Sunday, 29 April 2012

twenty-six.


 "If animals were more like us,
if mice kept pets and toads could cuss,
if dogs had wives and chipmunks dated,
sheep sat still and meditated,
then in the forest, field and dairy
you might find this bestiary,
read by storks, by rats and kitties,
skimmed by cows with milk-stained titties.
"I found this book to be most droll,"
might quip the bear, the owl, the mole.
Others, though, would be more coarse.
"Bull," could say the pig and horse.
As to the scribe, they'd quote the hen:
"Trust me, he's no La Fontaine."

  This is a remarkable collection of short stories told by animals. They talk and swear, eat and live like humans, and most of them end up dead.

Each story is simply amazing and I have gone to bed very cheerful thanks to this book on my night stand.The stories are also beautifully illustrated by Ian Falconer and that makes this book one of my most cherished. 
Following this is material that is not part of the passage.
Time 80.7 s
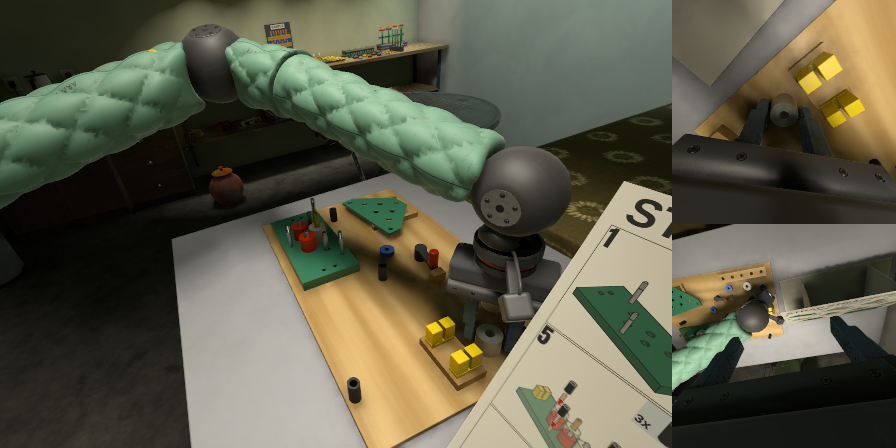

I can't really pick a favourite, but I laughed a lot while reading the Grieving Owl, about an owl which lets its prey go if he can learn something new which eventually leads him to a hippo with leeches in its anus. And then it's the Vigilant Rabbit, where the rabbit goes on a killing spree while guarding the forest. 

Possible a new favourite and is definitely going to be read again! (Note to self: check out other David Sedaris books.)